When he still sold medical supplies, Margate, N.J., native Barry Gross kept up two adventurous hobbies: diving for sea treasure and pen-making.

Now retired, Gross has merged those two hobbies into a second career, as founder of BG Artforms in Bensalem, a high-end maker of pens fashioned from coins recovered from shipwrecks, archaeological souvenirs, even animal bones.

Gross, 65, is an expert woodworker who has published books, including the Pen Turner's Workbook and Learn to Turn: A Beginner's Guide to Woodturning (the third edition is underway). He has made pens with exotic wood, beetle wings, snakeskin, cigar leaves, watch parts, seahorses, surgical knives, beer caps, or scrapbook photos. His pens fetch from $125 to $1,000 apiece and have been snapped up by such luminaries as filmmaker Steven Spielberg, golfer Greg Norman, and former Vice President Dick Cheney.

"Spielberg bought a Civil War pen for his writers for his movie Lincoln," he said.

From 1979 to 2012, Gross sold medical devices such as defibrillators for such companies as Teleflex Medical in Wayne. After retiring in 2012, he had time to devote to his hobbies. His first love was diving, which he trained for after graduating  in 1973 from Trenton State University. He earned his stripes as a scuba instructor and then graduated to diving to explore underwater wrecks.

"Diving and hunting for treasure is the kind of thing most people only dream about doing," he said, "and here I was actually doing it. I feel very lucky."

Gross and his buddies began by diving off the Jersey Shore and other Atlantic beaches.

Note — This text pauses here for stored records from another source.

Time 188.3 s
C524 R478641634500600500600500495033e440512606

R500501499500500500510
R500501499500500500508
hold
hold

"We would find wrecks off the coast – there are more wrecks off of New Jersey, Massachusetts, Delaware, Maryland, and North Carolina than anywhere else," he said. Many times, they would refer to the book Graveyard of the Atlantic to research shipwrecks off the Outer Banks of North Carolina while diving to look for historical wrecks.

"We even found a sunken German U-85 submarine and crawled inside," he said. "There were still live torpedoes on it. The U.S. Navy had to demolish it."

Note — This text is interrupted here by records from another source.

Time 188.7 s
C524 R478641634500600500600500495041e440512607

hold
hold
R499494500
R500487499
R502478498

In 1980, he and friends visited an ancient wreck of the HMS Feversham, a British pay ship bound for Quebec from New York that smashed in 1711 on the rocks off Nova Scotia.

"We started digging in the sand and rocks, and — boing — all of a sudden, coins start floating up. That was the start of it."

Gross was hooked on treasure hunting. He dove down to other wrecks off the shores of Nova Scotia's Cape Breton, including a French ship called Le Chameau bound for Quebec that went down in 1725. All aboard perished, and debris from the wreck was scattered over miles of beach.

"We were diving in cold water in dry suits. It's not pleasant. The wrecks are there for a reason. They don't sink in calm water."

In 1999, Gross and his wife, Lenora, were at a picnic when another guest noticed some pens he'd made. The guest became his first customer, at $35. That started a side business out of his hobby. He wrote articles for magazines about buying parts for pen-making. "It snowballed," he said.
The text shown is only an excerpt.